Nostradamus [2018]

« Le succès et la légende de Nostradamus lui sont contemporains. Le destin extraordinaire de cet ordinaire médecin-astrologue du XVIe siècle s’explique par la rencontre entre les inquiétudes de son époque et l’art poétique et visionnaire de ses Prophéties ».

Portrait de Nostradamus réalisé par Cesare de Nostradame, date inconnue [Source: Bibliothèque Méjanes, Aix-en-Provence, France]

Son savoir se forme dans une France du XVIe siècle bousculée par de grands conflits idéologiques engendrés par les abus du pouvoir de l’Église. Ces conflits mènent alors à des guerres civiles qui affaiblissent le pouvoir royal. Au cœur de ceux-ci, la contestation se développe autour des évangélistes, protégés par François Ier jusqu’aux affaires des Placards de 1534. Cette affaire marque le début des affrontements religieux entre catholiques et réformés dans une France où tous les aspects de la vie sociale et politique sont imprégnés par la religion. Troublé par l’image brisée de la chrétienté, le peuple commence à se tourner vers des pratiques astrologiques voire occultes, dans certains cas. C’est alors qu’émergent les grandes figures de ces disciplines, dont l’illustre Nostradamus.

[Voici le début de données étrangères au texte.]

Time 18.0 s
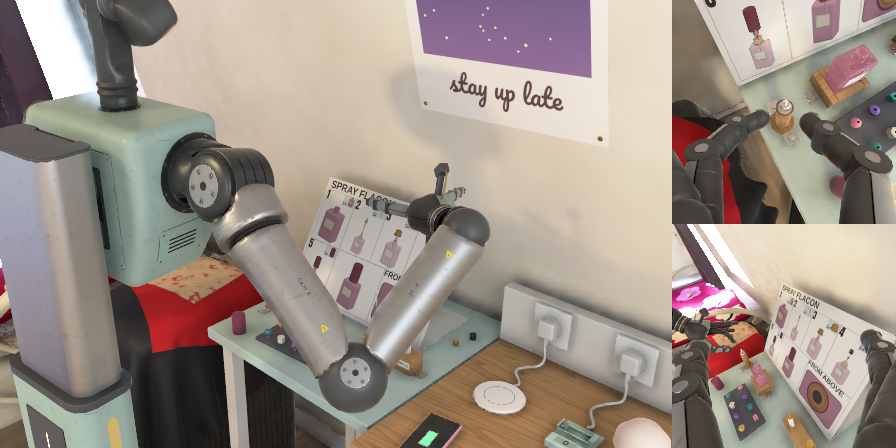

Né d’une famille d’origine juive le 14 décembre 1503 dans le petit village de Saint-Rémy-de-Provence, Michel de Nostradame, dit Nostradamus, un personnage aussi singulier qu’atypique, s’imposera comme un des prédicateurs les plus connus du XVIe siècle. D’abord diplômé d’un bachelier des arts, il se dirige vers le métier d’apothicaire avant de se tourner vers la médecine qu’il étudie à la Faculté de Montpellier dès 1529, mais il est très vite radié pour avoir utilisé illégalement des remèdes qu’il a mis au point.

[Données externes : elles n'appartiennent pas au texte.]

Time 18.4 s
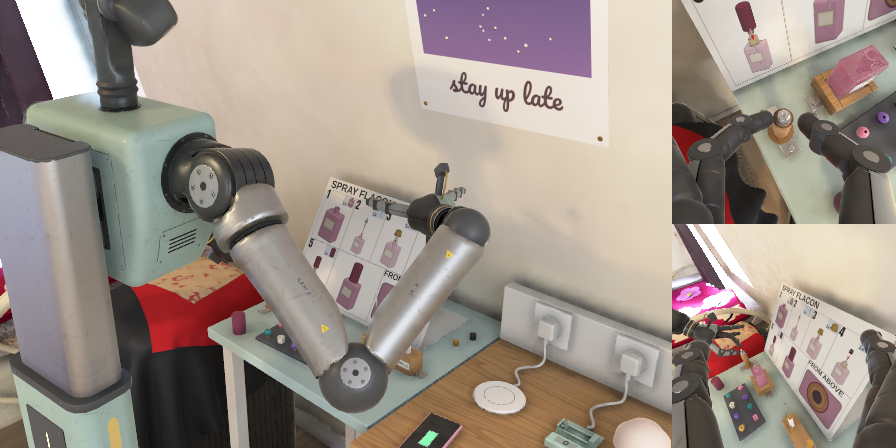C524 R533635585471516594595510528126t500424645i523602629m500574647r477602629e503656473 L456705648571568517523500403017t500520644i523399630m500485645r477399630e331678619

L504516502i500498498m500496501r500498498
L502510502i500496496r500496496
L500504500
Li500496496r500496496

C’est en 1546 que cet homme passionné d’astronomie et d’occultisme publie ses premiers Almanachs mêlant prévisions météorologiques et conseils médicamenteux. Passionné par les astres et leurs mystères, il publie en 1555 ses « prédictions perpétuelles », une prédiction ou une prophétie étant par définition l’action d’annoncer de futurs évènements ou encore de prédire l’avenir, dans son ouvrage Prophéties, qui fera dès lors toute sa grande renommée. Et sa renommée ne passe pas inaperçue : en 1564 Catherine de Médicis, femme de Henri II mais aussi grande figure du XVIe siècle de par son rôle dans les guerres de religion opposant catholiques et protestants, l’appelle à la cour de France. Elle est passionnée d’occultisme et veut que Nostradamus, au vu de ses prédictions sur la famille royale, soit le prédicateur astrologue attitré de la cour.

La médecine et l’astrologie : des disciplines liées ?

Une illustration d’un almanach médical, 1399. [Source: The British Library]

Au XVIe siècle, la médecine ne se cantonne pas entièrement au domaine scientifique : en effet, certains médecins mélangent la pratique de la médecine, supposée être scientifique, à des disciplines et des pensées liées au domaine de la superstition, chose impensable dans la pensée rationnelle des médecins du XXIe siècle.

La période de la Renaissance est considérée comme une époque où aucune frontière ne sépare la science de la magie, ni la métaphysique de la physique. La connaissance des astres et de leurs pouvoirs est donc considérée comme une des formes les plus élevées du savoir.  Il est donc habituel et indispensable pour les praticiens d’utiliser les tables astrologiques, les almanachs, les calendriers, présentant la position des astres à un jour donné, pour la pratique médicale et l’élaboration des remèdes.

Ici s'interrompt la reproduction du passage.